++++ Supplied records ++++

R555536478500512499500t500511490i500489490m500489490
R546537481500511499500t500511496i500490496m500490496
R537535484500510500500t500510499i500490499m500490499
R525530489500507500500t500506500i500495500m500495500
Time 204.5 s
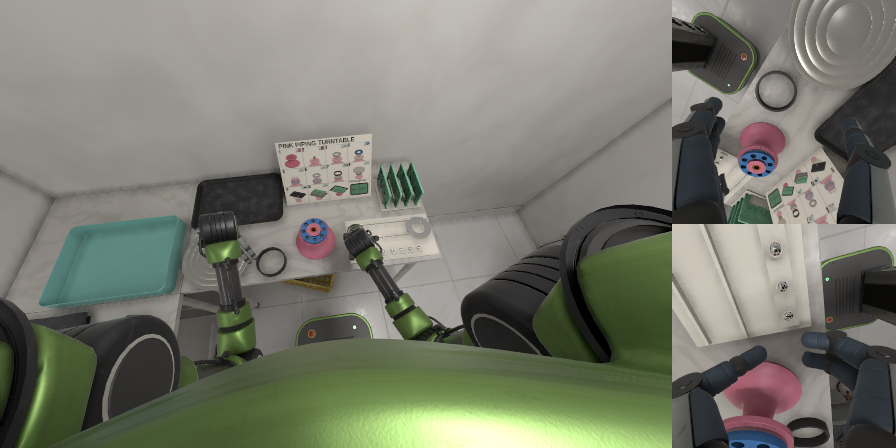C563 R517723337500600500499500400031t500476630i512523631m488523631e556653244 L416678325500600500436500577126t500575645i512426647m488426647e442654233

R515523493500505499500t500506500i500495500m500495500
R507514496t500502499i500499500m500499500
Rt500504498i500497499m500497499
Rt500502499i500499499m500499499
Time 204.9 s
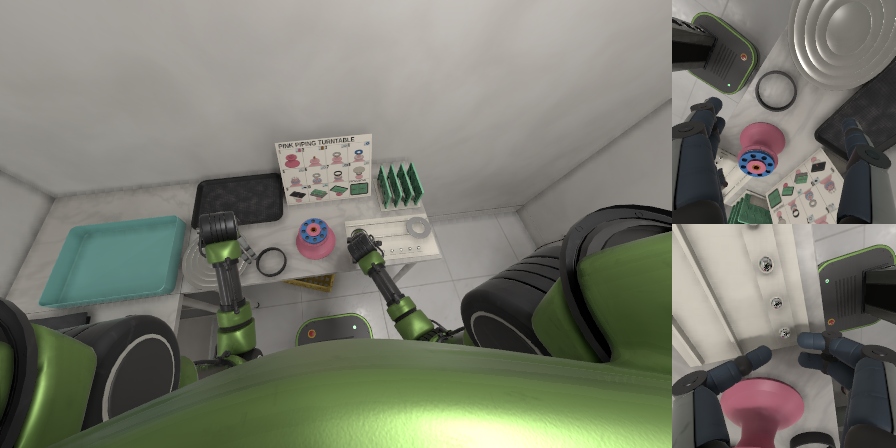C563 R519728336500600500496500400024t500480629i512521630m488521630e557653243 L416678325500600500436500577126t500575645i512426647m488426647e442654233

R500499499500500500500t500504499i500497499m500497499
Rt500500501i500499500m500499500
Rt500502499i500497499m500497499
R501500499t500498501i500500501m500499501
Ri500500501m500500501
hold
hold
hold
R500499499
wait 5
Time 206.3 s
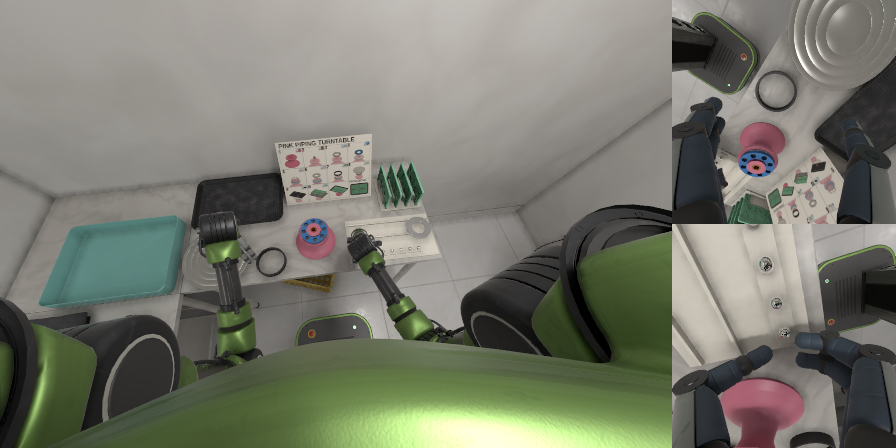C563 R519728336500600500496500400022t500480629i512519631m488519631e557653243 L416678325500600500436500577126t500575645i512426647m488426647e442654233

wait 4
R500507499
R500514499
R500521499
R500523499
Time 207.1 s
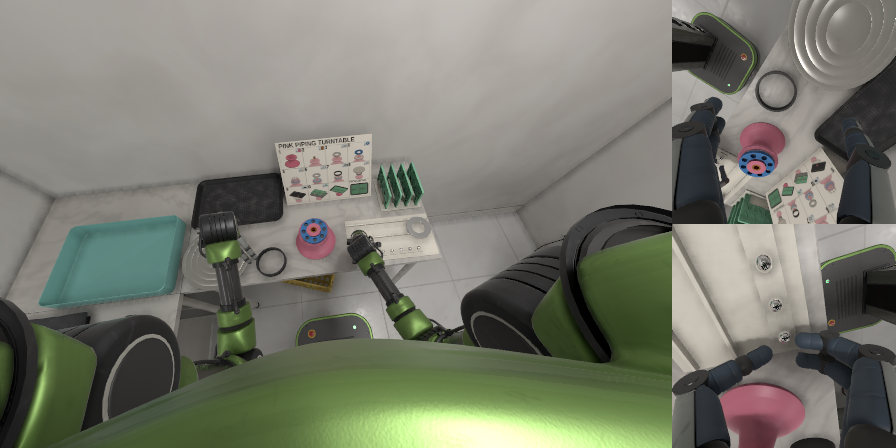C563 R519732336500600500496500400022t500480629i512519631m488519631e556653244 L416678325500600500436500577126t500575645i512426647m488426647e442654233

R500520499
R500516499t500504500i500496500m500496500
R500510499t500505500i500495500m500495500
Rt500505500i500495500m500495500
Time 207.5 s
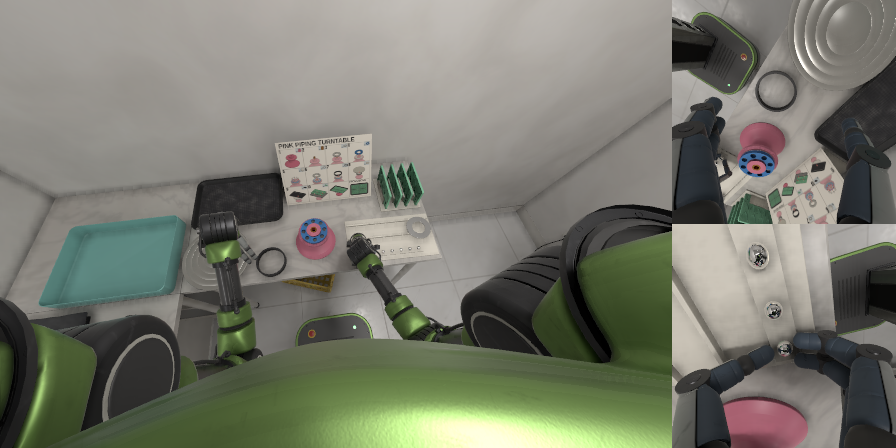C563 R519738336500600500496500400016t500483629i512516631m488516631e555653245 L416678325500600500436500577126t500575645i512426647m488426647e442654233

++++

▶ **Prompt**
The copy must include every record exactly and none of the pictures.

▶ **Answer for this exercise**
R555536478500512499500t500511490i500489490m500489490
R546537481500511499500t500511496i500490496m500490496
R537535484500510500500t500510499i500490499m500490499
R525530489500507500500t500506500i500495500m500495500
Time 204.5 s
C563 R517723337500600500499500400031t500476630i512523631m488523631e556653244 L416678325500600500436500577126t500575645i512426647m488426647e442654233

R515523493500505499500t500506500i500495500m500495500
R507514496t500502499i500499500m500499500
Rt500504498i500497499m500497499
Rt500502499i500499499m500499499
Time 204.9 s
C563 R519728336500600500496500400024t500480629i512521630m488521630e557653243 L416678325500600500436500577126t500575645i512426647m488426647e442654233

R500499499500500500500t500504499i500497499m500497499
Rt500500501i500499500m500499500
Rt500502499i500497499m500497499
R501500499t500498501i500500501m500499501
Ri500500501m500500501
hold
hold
hold
R500499499
wait 5
Time 206.3 s
C563 R519728336500600500496500400022t500480629i512519631m488519631e557653243 L416678325500600500436500577126t500575645i512426647m488426647e442654233

wait 4
R500507499
R500514499
R500521499
R500523499
Time 207.1 s
C563 R519732336500600500496500400022t500480629i512519631m488519631e556653244 L416678325500600500436500577126t500575645i512426647m488426647e442654233

R500520499
R500516499t500504500i500496500m500496500
R500510499t500505500i500495500m500495500
Rt500505500i500495500m500495500
Time 207.5 s
C563 R519738336500600500496500400016t500483629i512516631m488516631e555653245 L416678325500600500436500577126t500575645i512426647m488426647e442654233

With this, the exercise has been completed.